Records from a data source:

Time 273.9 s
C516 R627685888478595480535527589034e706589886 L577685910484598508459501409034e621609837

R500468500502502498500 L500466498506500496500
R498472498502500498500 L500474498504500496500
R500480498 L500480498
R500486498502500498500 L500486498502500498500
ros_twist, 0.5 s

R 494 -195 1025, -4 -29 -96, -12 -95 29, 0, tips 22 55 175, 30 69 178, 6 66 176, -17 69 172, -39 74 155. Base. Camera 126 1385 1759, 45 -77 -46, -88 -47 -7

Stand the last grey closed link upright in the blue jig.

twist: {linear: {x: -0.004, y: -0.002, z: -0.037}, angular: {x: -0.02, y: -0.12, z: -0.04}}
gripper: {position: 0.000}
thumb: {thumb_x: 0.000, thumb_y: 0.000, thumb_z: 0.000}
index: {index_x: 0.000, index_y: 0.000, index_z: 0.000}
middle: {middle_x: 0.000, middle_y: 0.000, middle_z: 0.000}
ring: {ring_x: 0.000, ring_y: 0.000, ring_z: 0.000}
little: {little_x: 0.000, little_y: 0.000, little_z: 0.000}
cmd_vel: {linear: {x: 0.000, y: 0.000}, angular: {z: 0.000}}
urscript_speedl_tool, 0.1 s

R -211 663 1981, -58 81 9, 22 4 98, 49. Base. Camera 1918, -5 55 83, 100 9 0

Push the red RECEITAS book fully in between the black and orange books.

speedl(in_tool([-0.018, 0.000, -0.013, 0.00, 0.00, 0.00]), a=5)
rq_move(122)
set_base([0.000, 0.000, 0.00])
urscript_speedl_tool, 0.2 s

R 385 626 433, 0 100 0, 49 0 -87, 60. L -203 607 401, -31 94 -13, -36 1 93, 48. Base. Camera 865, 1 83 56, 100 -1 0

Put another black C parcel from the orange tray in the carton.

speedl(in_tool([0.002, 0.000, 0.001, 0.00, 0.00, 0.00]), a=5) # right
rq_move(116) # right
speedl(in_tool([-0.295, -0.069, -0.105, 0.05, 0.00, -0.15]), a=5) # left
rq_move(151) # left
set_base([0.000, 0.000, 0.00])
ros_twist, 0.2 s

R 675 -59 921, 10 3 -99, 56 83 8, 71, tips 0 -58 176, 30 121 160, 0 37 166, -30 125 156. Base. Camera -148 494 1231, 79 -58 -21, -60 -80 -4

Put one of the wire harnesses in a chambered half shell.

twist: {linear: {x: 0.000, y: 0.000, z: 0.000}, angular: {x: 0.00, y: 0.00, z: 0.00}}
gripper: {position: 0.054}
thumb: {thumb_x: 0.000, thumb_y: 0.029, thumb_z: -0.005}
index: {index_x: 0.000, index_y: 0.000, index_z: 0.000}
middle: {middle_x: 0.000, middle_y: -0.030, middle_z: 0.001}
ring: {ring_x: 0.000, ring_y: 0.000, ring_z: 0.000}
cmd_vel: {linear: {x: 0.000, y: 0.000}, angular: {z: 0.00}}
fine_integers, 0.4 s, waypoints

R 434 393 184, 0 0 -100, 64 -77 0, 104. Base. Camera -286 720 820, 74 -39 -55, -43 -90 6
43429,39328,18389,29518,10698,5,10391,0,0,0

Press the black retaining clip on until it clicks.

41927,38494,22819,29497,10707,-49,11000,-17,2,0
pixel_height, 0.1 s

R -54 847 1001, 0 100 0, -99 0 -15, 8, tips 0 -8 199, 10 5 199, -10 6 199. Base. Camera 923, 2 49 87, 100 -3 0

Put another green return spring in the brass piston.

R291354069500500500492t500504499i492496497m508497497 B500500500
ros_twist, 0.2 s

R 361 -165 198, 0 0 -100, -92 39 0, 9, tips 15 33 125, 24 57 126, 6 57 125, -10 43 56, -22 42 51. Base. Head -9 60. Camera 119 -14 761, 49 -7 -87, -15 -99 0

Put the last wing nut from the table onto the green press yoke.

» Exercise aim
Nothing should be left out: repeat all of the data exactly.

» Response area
Time 273.9 s
C516 R627685888478595480535527589034e706589886 L577685910484598508459501409034e621609837

R500468500502502498500 L500466498506500496500
R498472498502500498500 L500474498504500496500
R500480498 L500480498
R500486498502500498500 L500486498502500498500
ros_twist, 0.5 s

R 494 -195 1025, -4 -29 -96, -12 -95 29, 0, tips 22 55 175, 30 69 178, 6 66 176, -17 69 172, -39 74 155. Base. Camera 126 1385 1759, 45 -77 -46, -88 -47 -7

Stand the last grey closed link upright in the blue jig.

twist: {linear: {x: -0.004, y: -0.002, z: -0.037}, angular: {x: -0.02, y: -0.12, z: -0.04}}
gripper: {position: 0.000}
thumb: {thumb_x: 0.000, thumb_y: 0.000, thumb_z: 0.000}
index: {index_x: 0.000, index_y: 0.000, index_z: 0.000}
middle: {middle_x: 0.000, middle_y: 0.000, middle_z: 0.000}
ring: {ring_x: 0.000, ring_y: 0.000, ring_z: 0.000}
little: {little_x: 0.000, little_y: 0.000, little_z: 0.000}
cmd_vel: {linear: {x: 0.000, y: 0.000}, angular: {z: 0.000}}
urscript_speedl_tool, 0.1 s

R -211 663 1981, -58 81 9, 22 4 98, 49. Base. Camera 1918, -5 55 83, 100 9 0

Push the red RECEITAS book fully in between the black and orange books.

speedl(in_tool([-0.018, 0.000, -0.013, 0.00, 0.00, 0.00]), a=5)
rq_move(122)
set_base([0.000, 0.000, 0.00])
urscript_speedl_tool, 0.2 s

R 385 626 433, 0 100 0, 49 0 -87, 60. L -203 607 401, -31 94 -13, -36 1 93, 48. Base. Camera 865, 1 83 56, 100 -1 0

Put another black C parcel from the orange tray in the carton.

speedl(in_tool([0.002, 0.000, 0.001, 0.00, 0.00, 0.00]), a=5) # right
rq_move(116) # right
speedl(in_tool([-0.295, -0.069, -0.105, 0.05, 0.00, -0.15]), a=5) # left
rq_move(151) # left
set_base([0.000, 0.000, 0.00])
ros_twist, 0.2 s

R 675 -59 921, 10 3 -99, 56 83 8, 71, tips 0 -58 176, 30 121 160, 0 37 166, -30 125 156. Base. Camera -148 494 1231, 79 -58 -21, -60 -80 -4

Put one of the wire harnesses in a chambered half shell.

twist: {linear: {x: 0.000, y: 0.000, z: 0.000}, angular: {x: 0.00, y: 0.00, z: 0.00}}
gripper: {position: 0.054}
thumb: {thumb_x: 0.000, thumb_y: 0.029, thumb_z: -0.005}
index: {index_x: 0.000, index_y: 0.000, index_z: 0.000}
middle: {middle_x: 0.000, middle_y: -0.030, middle_z: 0.001}
ring: {ring_x: 0.000, ring_y: 0.000, ring_z: 0.000}
cmd_vel: {linear: {x: 0.000, y: 0.000}, angular: {z: 0.00}}
fine_integers, 0.4 s, waypoints

R 434 393 184, 0 0 -100, 64 -77 0, 104. Base. Camera -286 720 820, 74 -39 -55, -43 -90 6
43429,39328,18389,29518,10698,5,10391,0,0,0

Press the black retaining clip on until it clicks.

41927,38494,22819,29497,10707,-49,11000,-17,2,0
pixel_height, 0.1 s

R -54 847 1001, 0 100 0, -99 0 -15, 8, tips 0 -8 199, 10 5 199, -10 6 199. Base. Camera 923, 2 49 87, 100 -3 0

Put another green return spring in the brass piston.

R291354069500500500492t500504499i492496497m508497497 B500500500
ros_twist, 0.2 s

R 361 -165 198, 0 0 -100, -92 39 0, 9, tips 15 33 125, 24 57 126, 6 57 125, -10 43 56, -22 42 51. Base. Head -9 60. Camera 119 -14 761, 49 -7 -87, -15 -99 0

Put the last wing nut from the table onto the green press yoke.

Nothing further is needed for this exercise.